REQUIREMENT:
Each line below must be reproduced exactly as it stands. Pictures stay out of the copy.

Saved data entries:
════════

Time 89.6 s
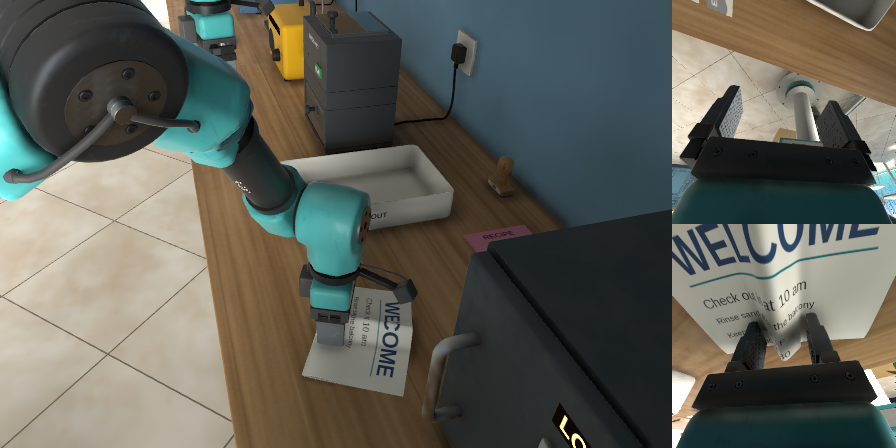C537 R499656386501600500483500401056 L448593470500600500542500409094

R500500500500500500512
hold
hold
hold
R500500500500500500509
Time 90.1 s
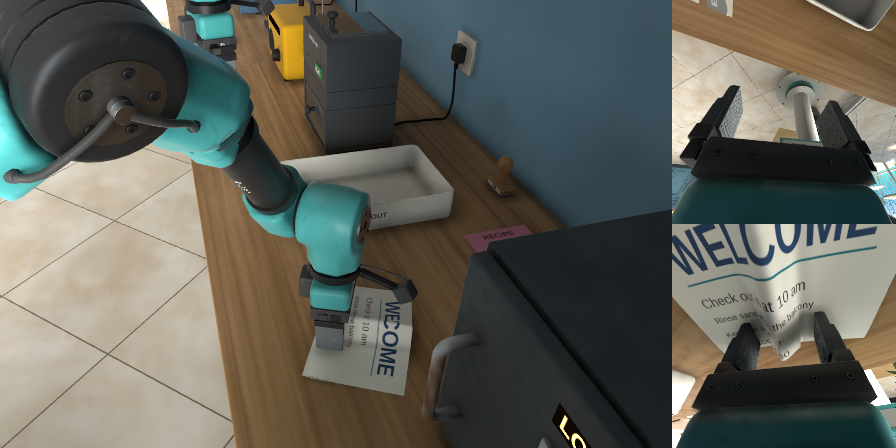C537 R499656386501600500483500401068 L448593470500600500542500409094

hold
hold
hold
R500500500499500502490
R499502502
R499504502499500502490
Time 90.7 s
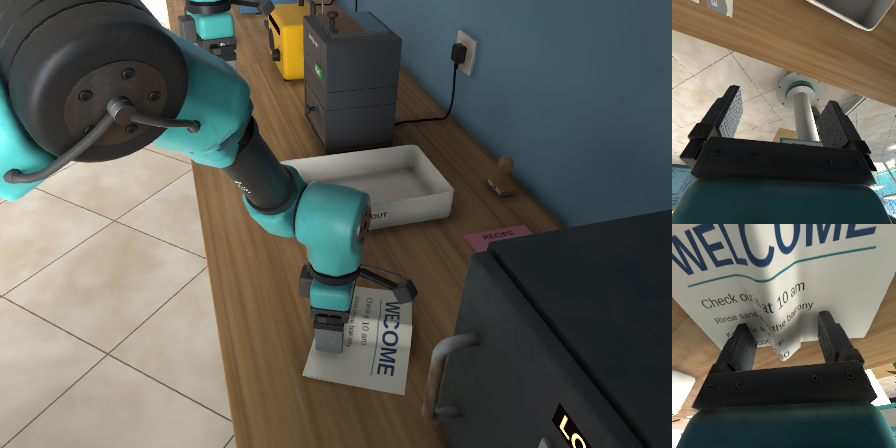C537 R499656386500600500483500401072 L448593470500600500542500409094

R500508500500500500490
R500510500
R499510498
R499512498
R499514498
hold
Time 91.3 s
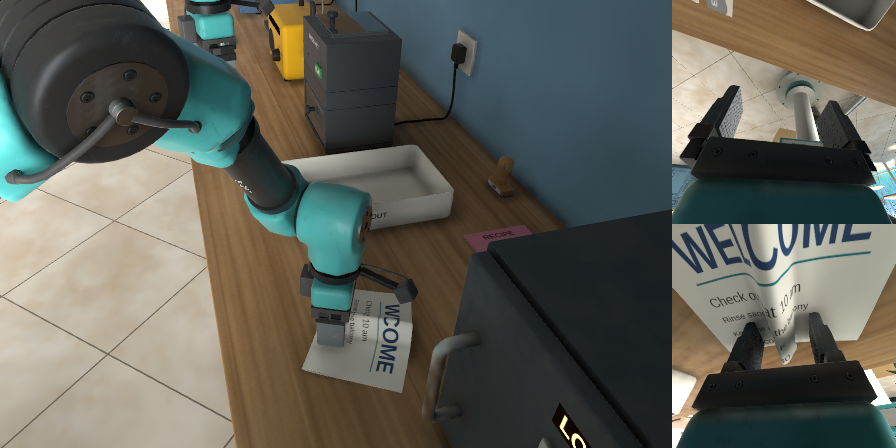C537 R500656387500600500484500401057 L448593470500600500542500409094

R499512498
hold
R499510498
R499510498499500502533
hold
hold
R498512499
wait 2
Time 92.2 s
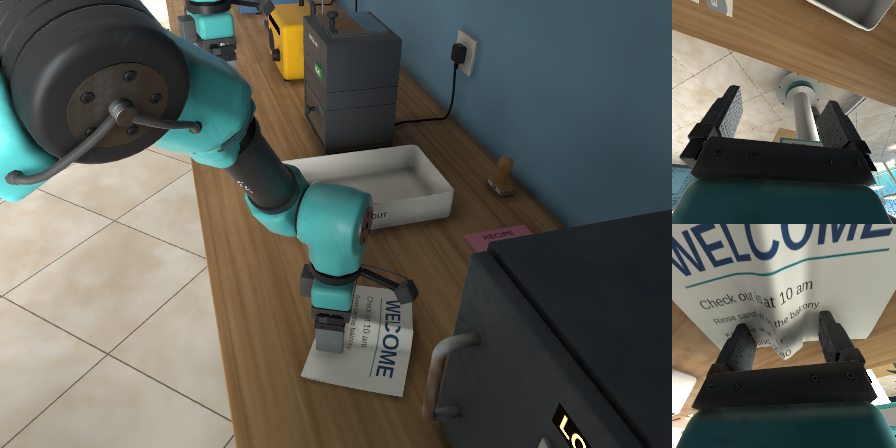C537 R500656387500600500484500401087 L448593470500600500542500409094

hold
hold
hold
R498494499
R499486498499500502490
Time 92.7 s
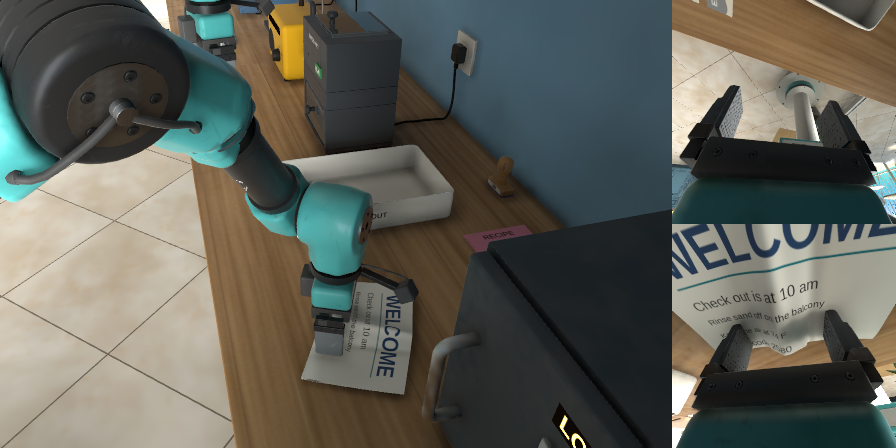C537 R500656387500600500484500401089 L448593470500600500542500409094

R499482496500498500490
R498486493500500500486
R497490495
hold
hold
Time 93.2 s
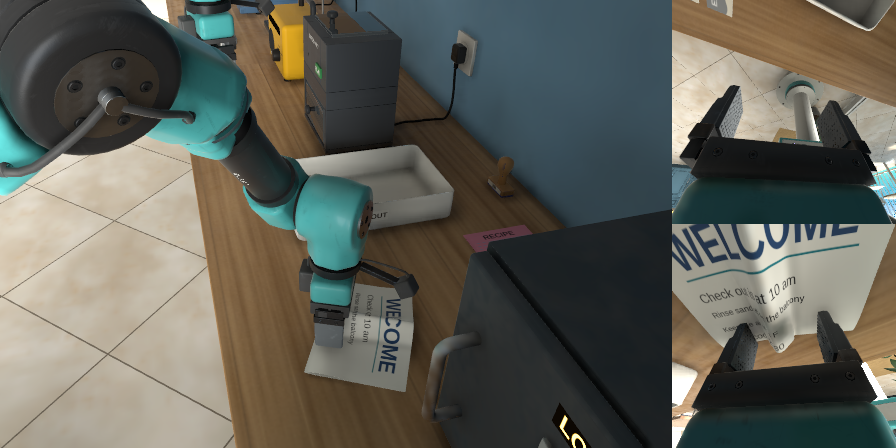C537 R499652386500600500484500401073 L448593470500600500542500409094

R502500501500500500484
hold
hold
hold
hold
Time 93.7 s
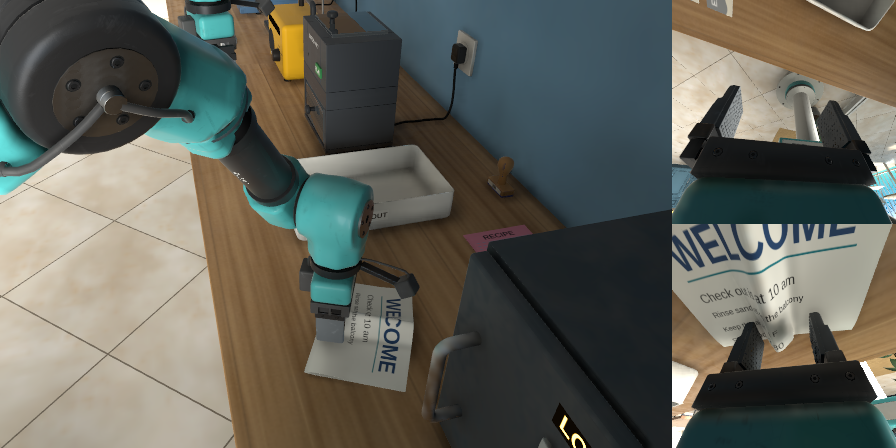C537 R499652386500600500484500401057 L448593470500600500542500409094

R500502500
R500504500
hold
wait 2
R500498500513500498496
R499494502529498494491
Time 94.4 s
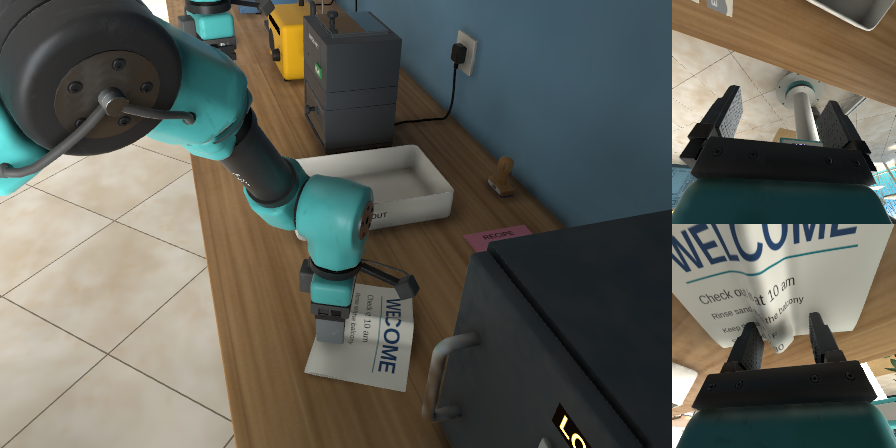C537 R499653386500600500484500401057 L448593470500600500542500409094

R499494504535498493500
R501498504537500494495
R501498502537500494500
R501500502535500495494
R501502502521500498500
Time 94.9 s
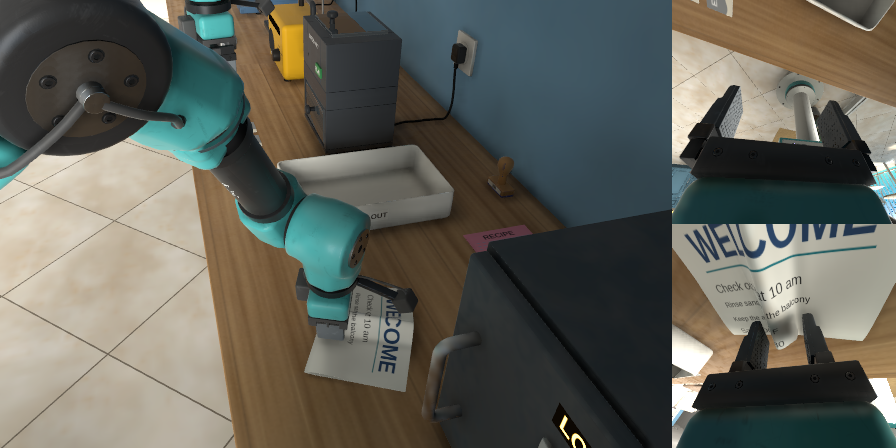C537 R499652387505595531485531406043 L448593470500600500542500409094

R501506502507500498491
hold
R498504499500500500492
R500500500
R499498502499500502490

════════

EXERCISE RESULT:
Time 89.6 s
C537 R499656386501600500483500401056 L448593470500600500542500409094

R500500500500500500512
hold
hold
hold
R500500500500500500509
Time 90.1 s
C537 R499656386501600500483500401068 L448593470500600500542500409094

hold
hold
hold
R500500500499500502490
R499502502
R499504502499500502490
Time 90.7 s
C537 R499656386500600500483500401072 L448593470500600500542500409094

R500508500500500500490
R500510500
R499510498
R499512498
R499514498
hold
Time 91.3 s
C537 R500656387500600500484500401057 L448593470500600500542500409094

R499512498
hold
R499510498
R499510498499500502533
hold
hold
R498512499
wait 2
Time 92.2 s
C537 R500656387500600500484500401087 L448593470500600500542500409094

hold
hold
hold
R498494499
R499486498499500502490
Time 92.7 s
C537 R500656387500600500484500401089 L448593470500600500542500409094

R499482496500498500490
R498486493500500500486
R497490495
hold
hold
Time 93.2 s
C537 R499652386500600500484500401073 L448593470500600500542500409094

R502500501500500500484
hold
hold
hold
hold
Time 93.7 s
C537 R499652386500600500484500401057 L448593470500600500542500409094

R500502500
R500504500
hold
wait 2
R500498500513500498496
R499494502529498494491
Time 94.4 s
C537 R499653386500600500484500401057 L448593470500600500542500409094

R499494504535498493500
R501498504537500494495
R501498502537500494500
R501500502535500495494
R501502502521500498500
Time 94.9 s
C537 R499652387505595531485531406043 L448593470500600500542500409094

R501506502507500498491
hold
R498504499500500500492
R500500500
R499498502499500502490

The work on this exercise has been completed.